Brigitte Meckel-Jung wird die Angebote und Arbeiten der Seniorenwerkstatt koordinieren. Treffen sind allmittwochs ab 14 Uhr geplant. Günter Leicht sieht mit Freude, dass die Idee der Seniorenwerkstatt nun auch in Biebertal Gestalt annimmt. Mit der Evenius GmbH wurde ein Vertrag geschlossen, der die Mitnutzung der Holzwerkstatt und auch das gemeinsame Arbeiten mit den Bewohnern der Einrichtung regelt. Auch wurden weitere Maschinen angeschafft, die den neuen Anforderungen gerecht werden.

Wie geht es nun weiter? Diese Frage wurde am Mittwoch bei Kaffee und Kuchen diskutiert. Zu den 13 erschienenen Interessenten kommen fünf weiter hinzu. Die Mitglieder kommen aus Rodheim, Bieber, Vetzberg und Fellingshausen.

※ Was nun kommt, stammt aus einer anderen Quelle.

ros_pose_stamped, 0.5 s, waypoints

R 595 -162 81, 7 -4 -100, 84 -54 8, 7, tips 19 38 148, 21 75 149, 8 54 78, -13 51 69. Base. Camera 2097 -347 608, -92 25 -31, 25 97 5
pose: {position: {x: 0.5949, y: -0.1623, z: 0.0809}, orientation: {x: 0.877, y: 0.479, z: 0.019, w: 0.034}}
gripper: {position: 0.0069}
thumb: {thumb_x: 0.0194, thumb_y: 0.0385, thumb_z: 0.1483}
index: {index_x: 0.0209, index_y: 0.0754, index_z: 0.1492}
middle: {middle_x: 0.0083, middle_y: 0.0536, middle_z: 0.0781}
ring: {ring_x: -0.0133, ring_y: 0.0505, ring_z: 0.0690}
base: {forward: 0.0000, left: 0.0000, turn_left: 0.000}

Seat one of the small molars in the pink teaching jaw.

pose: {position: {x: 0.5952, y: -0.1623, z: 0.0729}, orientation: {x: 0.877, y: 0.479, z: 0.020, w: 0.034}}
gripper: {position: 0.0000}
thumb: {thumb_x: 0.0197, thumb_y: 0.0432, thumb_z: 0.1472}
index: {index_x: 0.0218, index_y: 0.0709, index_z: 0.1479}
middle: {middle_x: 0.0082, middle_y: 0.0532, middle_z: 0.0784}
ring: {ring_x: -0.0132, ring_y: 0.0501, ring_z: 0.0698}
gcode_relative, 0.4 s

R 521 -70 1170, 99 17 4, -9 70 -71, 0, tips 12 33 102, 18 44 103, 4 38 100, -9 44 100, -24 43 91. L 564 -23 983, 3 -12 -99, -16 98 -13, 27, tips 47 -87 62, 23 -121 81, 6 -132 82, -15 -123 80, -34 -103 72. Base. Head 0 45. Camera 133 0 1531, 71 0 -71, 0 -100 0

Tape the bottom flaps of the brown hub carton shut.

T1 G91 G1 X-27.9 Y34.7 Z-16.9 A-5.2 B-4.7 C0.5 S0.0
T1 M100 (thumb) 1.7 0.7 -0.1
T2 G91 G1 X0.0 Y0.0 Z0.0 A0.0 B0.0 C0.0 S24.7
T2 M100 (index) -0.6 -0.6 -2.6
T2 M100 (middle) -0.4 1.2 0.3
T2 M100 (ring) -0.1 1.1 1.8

Die Seniorenwerkstatt beginnt ihre praktische Arbeit mit dem Fertigen von Bänken – Sitzgelegenheiten, die für den geplanten drei Kilometer langen »Rodheimer Entschleunigungsweg von Bank zu Bank« benötigt werden. Die Idee eines Entschleunigungsweges, man könnte ihn auch »Entspannungsweg« nennen, brachte Günter Leicht aus Aschau am Chiemsee mit. Nebem jeder der zehn Bänke, eine davon ist die »Lange Bank«, die schon vorhanden ist, wird eine Info-Tafel mit Gesundheits- und Bewegungstipps stehen.

Start zum »Entschleunigungsweg« ist an der Schmitte. Die Finanzierung des Materials für die Bänke und Hinweistafeln soll über Spenden laufen. Die ersten 600 Euro sind vorhanden, sie wurden nach der Auflösung der Landschaftspflegevereinigung Biebertal zweckgebunden an den Förderverein Sozialstation überwiesen. Die Gemeinde hat sich bereiterklärt, die Seniorenwerkstatt bei ihrer Arbeit via Bauhof zu unterstützen.

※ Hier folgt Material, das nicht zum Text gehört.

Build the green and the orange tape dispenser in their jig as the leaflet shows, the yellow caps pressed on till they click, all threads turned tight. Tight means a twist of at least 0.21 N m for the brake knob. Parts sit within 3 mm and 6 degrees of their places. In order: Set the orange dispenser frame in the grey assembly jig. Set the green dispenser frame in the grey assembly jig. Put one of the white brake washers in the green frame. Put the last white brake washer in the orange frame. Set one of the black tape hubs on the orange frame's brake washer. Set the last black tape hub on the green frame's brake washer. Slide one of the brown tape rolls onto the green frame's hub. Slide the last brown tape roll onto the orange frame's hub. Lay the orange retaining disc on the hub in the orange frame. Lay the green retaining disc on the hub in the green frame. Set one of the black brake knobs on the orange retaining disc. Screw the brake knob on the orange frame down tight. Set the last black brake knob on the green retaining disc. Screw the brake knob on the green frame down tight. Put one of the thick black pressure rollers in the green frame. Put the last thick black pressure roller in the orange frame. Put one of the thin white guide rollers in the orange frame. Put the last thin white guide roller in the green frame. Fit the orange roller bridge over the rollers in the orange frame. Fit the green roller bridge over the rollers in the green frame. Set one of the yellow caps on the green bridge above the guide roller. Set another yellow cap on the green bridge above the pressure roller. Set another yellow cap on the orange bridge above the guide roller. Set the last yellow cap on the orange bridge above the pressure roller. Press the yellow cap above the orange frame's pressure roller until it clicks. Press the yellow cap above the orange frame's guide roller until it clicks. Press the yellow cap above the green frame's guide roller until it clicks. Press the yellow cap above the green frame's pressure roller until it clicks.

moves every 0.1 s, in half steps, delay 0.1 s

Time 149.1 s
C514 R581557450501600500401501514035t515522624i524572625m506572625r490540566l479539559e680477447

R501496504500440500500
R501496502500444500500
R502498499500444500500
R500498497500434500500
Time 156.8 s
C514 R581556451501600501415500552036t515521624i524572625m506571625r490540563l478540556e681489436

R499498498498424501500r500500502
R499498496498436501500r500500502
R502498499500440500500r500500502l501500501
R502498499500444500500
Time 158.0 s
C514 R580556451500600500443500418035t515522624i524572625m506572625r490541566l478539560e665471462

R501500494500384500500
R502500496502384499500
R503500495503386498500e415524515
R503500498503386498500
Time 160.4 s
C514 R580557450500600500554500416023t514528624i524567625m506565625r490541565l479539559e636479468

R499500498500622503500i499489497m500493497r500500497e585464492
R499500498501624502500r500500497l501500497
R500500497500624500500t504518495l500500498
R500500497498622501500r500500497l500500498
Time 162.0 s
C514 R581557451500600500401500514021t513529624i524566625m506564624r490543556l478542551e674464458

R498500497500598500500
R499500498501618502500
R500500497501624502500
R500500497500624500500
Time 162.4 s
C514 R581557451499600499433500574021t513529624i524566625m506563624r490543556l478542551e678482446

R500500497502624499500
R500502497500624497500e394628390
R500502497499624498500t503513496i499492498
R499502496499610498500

Weitere Entschleunigungswege könnten laut Günter Leicht später auch in den anderen Biebertal-Dörfern entstehen.

Weiter ist daran gedacht, mit den Mitgliedern der Seniorenwerkstatt die Figuren der Weihnachtspyramide aufzufrischen.Überlegt wird zudem, Kleingeräte zu reparieren, dies aber nur mit Haftungsausschluss.